Upside – in my quest to be as absolutely offensive as possible to said bigots it seems I invariably win! ๐Ÿ˜€

skye
skye
10 years ago

There is a mythos, almost an obligatory tradition, carried on in many Southern families that they have ‘Indian blood’. The actual most recent generational histories and their surnames are momentarily abandoned in favor of the casual and brief delight during relaxed conversations of discussing some “Cherokee grandmother’. This can be challenging to listen to, to put it mildly (especially for Native Americans whose families were ruined and weakened during the genocide that went on against them).

I’d had my fill of it in my own family who as a result of divorce and then total disconnect from the ex’s family line, drawled on about being ‘almost half-blooded’ and how it made her pasty butt ‘accessible to’ Native culture and recognition.. “Other than family tradition, what is the proof?”, I asked. She’d made the mistake, frankly because it was passed on to her by her mother and she never questioned it, of pulling out Ye Olde Tintype.

There, alone, looking back at us both was the weathered face of a woman with high cheek bones and two long, black braids.
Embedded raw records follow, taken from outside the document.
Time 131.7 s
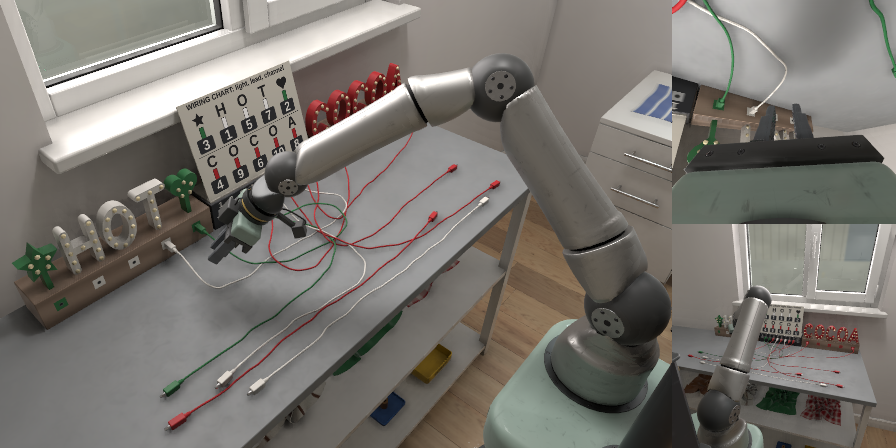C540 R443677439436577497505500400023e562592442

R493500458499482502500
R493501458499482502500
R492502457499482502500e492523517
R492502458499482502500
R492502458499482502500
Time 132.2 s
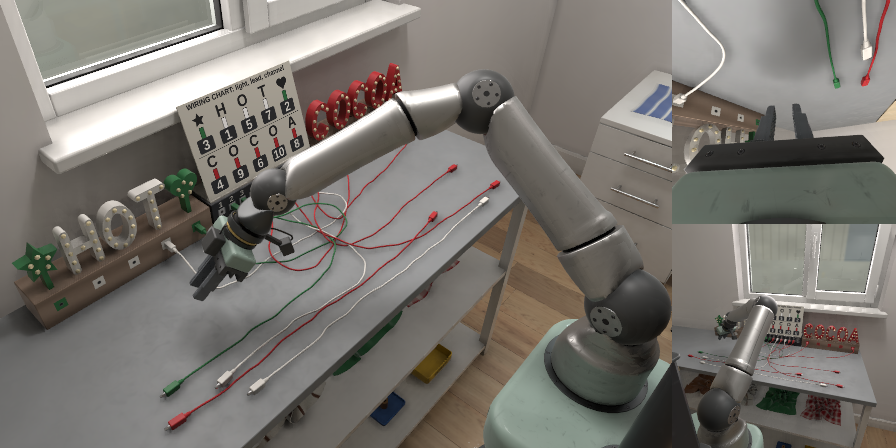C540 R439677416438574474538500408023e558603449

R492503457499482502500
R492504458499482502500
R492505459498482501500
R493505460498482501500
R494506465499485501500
Native American. Of course, right?

Oh so wrong. She was, in fact, an immigrant from Ireland. Braids such as hers at that time were quite common. When I started to explain how frequently this mistake is made by many white families, boy did she bristle! The cogs in her mind spun me as a party crasher in her status as ‘mostly white ya’ll, of course, but granny was a ‘Cherokee princess’. It’s amazing how many folks believe this stuff, but one wonders,”Why? Why do you almost need to believe you’re a ‘little Indian’?”. These same people wouldn’t dare to claim some African, (another slightly vague title in the states), ‘princess’ in their family tree even when their families actually once owned and lived with African-Americans! It’s like,”Wait, there’s ZERO evidence for ANY Native American blood in your family except a tintype and oral tradition, and none of you walked the Trail of Tears, and none of you have proof of marriage to or having lived inside any tribe, any where and you couldn’t navigate your way to the nearest reservation sans Google Maps….but you’re “1/4…1/2″ ‘Indian’?!” LOL

I guess it’s like Heinlen’s character, Lazarus Long, said about the little lizard boasting of having a T-Rex in his family tree. I mostly tried to ignore it and still try but it’s an affront to everything so many tribes have endured. An absolute wipe out of their people and then some white person thinks it’s quaint or proper to claim to be ‘Indian’.